Je voudrais que tout change.
Ou presque.
Ne plus entendre revenir les litanies et les injonctions absurdes.
De l'ancien monde, les monstres voudraient continuer à capitaliser et qu'on continue à capituler devant leur capital. Riche de tout, riche de rien.
De l'ancien monde, ils veulent continuer à nous faire marcher au pas. Le pas de la guerre, de la guerre contre tout, contre nous-mêmes surtout. Le pas de la guerre contre l'autre, donc contre soi.
Au coin de la rue, la mort guette.
La mort naturelle est là, insensée, incompréhensible, injuste. Elle est inévitable, mais il faut tout faire pour l'éloigner. Un jour de plus, un jour d'espoir.
Et c'est la mort de l'espoir qui guette aussi, plus perfide, plus cruelle.
Celle qui répète qu'il n'y a pas de choix, qu'il n'y a pas d'alternative.
Déterminés, destinés, allons.
J'étais mort, dans le tourment d'un calme apparent.
Aux enfers, je suis redescendu.
J'ai attendu. Je sais si bien le faire. J'attends jusqu'à ce qu'il soit trop tard. Puis je remonte et je pleure.
J'ai attendu en entendant.
J'ai entendu en attendant.
Ca fait passer le temps.
J'ai entendu le vieux monde souffrir, gémir, se tordre.
Chacun, dans sa tour d'ivoire, regarde ailleurs.
Chacun, le nez sur ses problèmes, pense ailleurs.
Où sont-ils ?
Morts aux enfers, eux aussi ?
Eux qui ont parfois l'air si heureux.
Ils sont pourtant là, dans le monde, pendant que les monstres les grignotent, jour par jour, mois par mois, année par année.

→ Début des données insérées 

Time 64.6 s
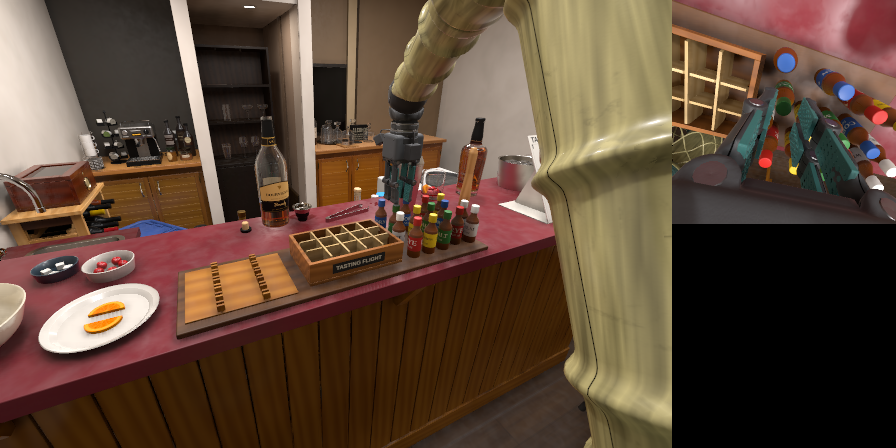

Je suis trop vague, trop littéraire. Je devrais nommer les monstres. Je devrais vous dire quoi faire. Je devrais pointer du doigt les coupables du jour. Je devrais clairement afficher d'où je parle.
Allons, vous le savez, depuis le temps, d'où je parle.
Et vous préféreriez que je vous parle de choses futiles qui aident à vivre en oubliant le monde.
Ces choses merveilleuses et artistiques sur lesquelles je fais mon nid.
Pour un instant encore partir.
Mais je n'ai plus les mots. Les mots pour dire encore, légèrement différemment, probablement identiquement, ce que je dis d'habitude.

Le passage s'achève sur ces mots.